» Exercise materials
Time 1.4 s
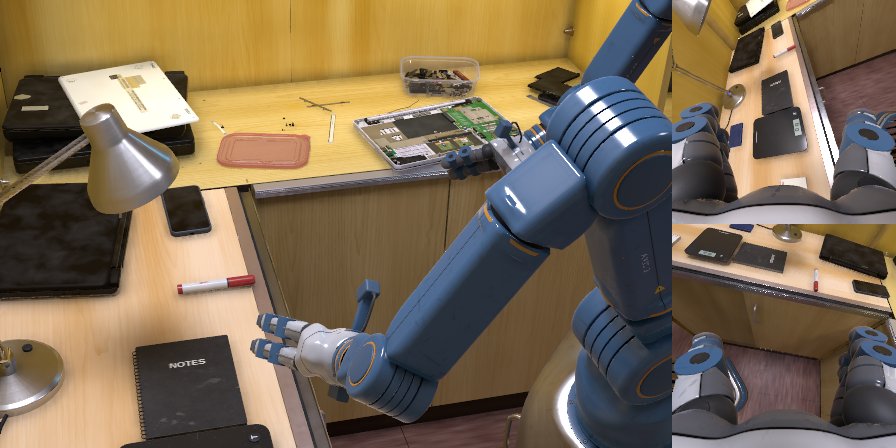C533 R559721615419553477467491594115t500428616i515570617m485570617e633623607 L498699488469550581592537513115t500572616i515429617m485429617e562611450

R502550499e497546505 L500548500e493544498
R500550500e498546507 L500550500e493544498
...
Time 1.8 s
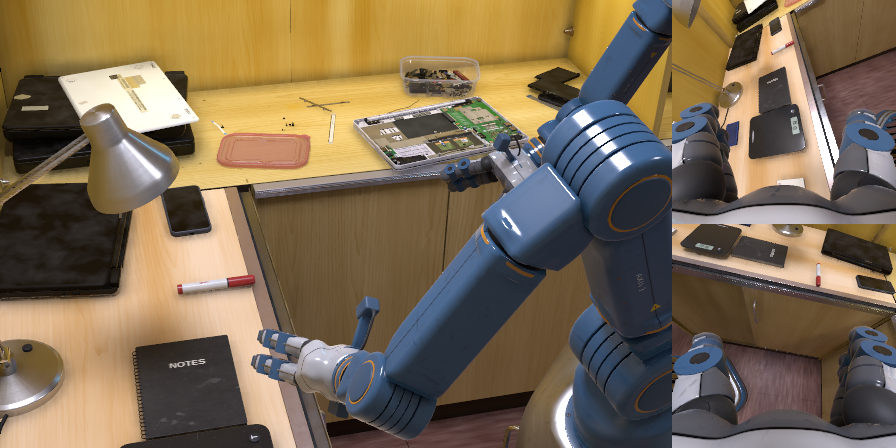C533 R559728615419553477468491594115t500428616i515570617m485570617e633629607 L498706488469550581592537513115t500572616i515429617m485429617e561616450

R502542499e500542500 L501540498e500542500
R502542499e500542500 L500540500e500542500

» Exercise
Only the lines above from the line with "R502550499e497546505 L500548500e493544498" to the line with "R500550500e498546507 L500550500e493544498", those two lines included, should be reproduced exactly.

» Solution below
R502550499e497546505 L500548500e493544498
R500550500e498546507 L500550500e493544498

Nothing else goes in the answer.